In marine transportation, a draft survey is a means to determine the quantity of bulk cargo. For reducing cargo shortage claims, draft reading must be accurate and fair to a shipper and a receiver. The draft reading has been conventionally conducted by professional surveyors, but it may not be accurate because it is based on visual observation. Moreover, if the surveyor is not independent of the shipper or the receiver, the draft reading may not be fair.
The use of automatic draft reading systems provides fair draft reading. Automatic and accurate draft reading systems using sensors, such as a laser distance sensor1 and a liquid level optical sensor,2 have been proposed. However, to read the draft of a ship, the ship needs to be equipped with the sensors in advance.
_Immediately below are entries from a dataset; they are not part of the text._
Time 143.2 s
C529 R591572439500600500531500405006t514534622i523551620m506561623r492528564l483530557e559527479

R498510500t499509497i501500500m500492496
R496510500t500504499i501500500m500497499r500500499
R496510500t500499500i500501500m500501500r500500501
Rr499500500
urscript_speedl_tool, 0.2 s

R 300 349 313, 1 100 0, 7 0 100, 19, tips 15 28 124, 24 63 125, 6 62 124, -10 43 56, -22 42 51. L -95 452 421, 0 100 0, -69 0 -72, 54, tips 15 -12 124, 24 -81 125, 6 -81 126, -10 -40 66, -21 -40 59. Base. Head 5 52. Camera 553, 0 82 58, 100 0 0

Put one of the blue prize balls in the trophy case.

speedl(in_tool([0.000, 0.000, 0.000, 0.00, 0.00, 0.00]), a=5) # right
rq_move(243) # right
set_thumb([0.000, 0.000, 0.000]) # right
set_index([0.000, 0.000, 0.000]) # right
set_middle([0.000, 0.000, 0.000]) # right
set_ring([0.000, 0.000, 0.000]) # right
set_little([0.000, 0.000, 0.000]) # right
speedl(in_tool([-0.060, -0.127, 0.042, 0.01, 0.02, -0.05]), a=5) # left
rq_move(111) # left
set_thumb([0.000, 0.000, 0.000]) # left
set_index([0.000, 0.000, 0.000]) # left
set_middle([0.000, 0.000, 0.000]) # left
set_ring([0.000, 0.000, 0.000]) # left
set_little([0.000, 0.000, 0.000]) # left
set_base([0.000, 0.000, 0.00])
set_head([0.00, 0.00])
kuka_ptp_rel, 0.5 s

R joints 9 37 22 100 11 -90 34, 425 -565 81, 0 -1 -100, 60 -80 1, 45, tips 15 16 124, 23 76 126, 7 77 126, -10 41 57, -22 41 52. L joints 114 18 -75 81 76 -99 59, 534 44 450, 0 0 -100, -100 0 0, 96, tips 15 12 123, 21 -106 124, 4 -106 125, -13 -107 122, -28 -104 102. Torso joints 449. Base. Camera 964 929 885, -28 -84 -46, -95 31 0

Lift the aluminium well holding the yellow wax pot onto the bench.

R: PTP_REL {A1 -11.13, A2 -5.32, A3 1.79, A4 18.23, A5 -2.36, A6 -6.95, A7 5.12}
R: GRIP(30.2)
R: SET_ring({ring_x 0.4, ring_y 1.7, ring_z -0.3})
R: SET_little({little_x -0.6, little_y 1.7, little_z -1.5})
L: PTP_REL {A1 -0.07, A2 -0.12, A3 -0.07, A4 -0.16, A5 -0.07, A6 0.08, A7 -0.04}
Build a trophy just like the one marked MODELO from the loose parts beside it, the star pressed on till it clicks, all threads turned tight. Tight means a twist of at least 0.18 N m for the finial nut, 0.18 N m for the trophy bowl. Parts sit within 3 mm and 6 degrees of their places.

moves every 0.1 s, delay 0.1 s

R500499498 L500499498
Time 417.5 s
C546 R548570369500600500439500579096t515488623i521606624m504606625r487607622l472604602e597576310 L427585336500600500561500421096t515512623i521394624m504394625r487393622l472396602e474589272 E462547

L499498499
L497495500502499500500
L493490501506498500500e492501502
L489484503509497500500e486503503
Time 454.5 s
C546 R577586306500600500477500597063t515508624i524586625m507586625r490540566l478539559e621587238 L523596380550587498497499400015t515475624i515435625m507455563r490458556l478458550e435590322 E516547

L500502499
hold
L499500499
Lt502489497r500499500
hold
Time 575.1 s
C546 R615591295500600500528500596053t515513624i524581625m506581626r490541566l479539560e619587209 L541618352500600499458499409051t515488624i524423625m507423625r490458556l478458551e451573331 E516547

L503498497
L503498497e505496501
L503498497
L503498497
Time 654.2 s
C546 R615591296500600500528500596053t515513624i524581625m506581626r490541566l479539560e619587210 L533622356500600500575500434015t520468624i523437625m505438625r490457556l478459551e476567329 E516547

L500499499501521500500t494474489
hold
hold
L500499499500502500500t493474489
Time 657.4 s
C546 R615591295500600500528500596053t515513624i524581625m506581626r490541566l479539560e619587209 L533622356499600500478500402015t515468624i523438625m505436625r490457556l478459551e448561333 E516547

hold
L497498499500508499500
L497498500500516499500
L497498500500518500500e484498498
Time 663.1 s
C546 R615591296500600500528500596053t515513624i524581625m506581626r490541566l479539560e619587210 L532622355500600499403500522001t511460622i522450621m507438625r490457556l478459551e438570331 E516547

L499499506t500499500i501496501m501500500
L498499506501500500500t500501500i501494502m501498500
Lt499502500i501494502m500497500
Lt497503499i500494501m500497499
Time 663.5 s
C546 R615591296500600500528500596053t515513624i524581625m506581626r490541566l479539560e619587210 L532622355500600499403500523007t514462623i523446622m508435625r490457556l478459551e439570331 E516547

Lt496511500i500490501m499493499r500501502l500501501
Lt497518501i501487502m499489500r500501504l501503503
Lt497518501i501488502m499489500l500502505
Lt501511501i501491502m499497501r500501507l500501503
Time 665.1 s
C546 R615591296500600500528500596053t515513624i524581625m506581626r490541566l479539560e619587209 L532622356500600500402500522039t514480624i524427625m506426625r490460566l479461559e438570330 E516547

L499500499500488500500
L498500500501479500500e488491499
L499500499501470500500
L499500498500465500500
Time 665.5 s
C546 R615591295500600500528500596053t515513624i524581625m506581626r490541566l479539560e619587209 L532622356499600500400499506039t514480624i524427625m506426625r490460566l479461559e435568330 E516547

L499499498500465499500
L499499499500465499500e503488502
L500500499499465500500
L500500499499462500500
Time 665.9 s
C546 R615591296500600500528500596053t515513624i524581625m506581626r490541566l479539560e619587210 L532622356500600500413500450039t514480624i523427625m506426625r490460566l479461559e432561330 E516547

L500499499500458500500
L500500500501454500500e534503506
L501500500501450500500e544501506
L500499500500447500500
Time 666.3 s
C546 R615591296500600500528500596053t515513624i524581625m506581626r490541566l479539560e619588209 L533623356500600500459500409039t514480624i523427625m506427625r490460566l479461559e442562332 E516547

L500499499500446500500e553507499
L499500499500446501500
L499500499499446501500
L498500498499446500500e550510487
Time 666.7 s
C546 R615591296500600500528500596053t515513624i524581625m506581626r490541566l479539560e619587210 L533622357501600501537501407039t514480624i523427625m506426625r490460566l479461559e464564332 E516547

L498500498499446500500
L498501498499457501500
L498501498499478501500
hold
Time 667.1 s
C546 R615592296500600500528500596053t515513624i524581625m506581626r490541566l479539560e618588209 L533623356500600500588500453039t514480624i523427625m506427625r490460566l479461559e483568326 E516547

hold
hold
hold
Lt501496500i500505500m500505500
Low cost and high flexibility are required for ease of draft reading.
Several image-based draft reading systems have been thus proposed to achieve a low cost and high flexibility in draft reading. Okamoto et al.3 proposed an image-based draft reading method using Otsu’s binarization method4 and a frame differencing technique. The method segments draft marks by Otsu’s binarization method, assuming that the whole of the observed image can be roughly classified into two classes, i.e., draft marks and a hull. However, it sometimes fails because almost all observed images include other regions than draft marks and the hull, such as a sea surface and shadows. The method takes the difference of two consecutive frames, accumulates the binary difference images, and then estimates the waterline from the sea surface segmented by the accumulated binary difference image. Therefore, the estimated waterline tends to be the highest during the observation time. Ran et al.5 proposed a method which estimates the waterline using Hough transform after applying Canny edge detection.6 The method fails when other lines, such as underwater projections of the ship’s hull, are detected in the sea surface.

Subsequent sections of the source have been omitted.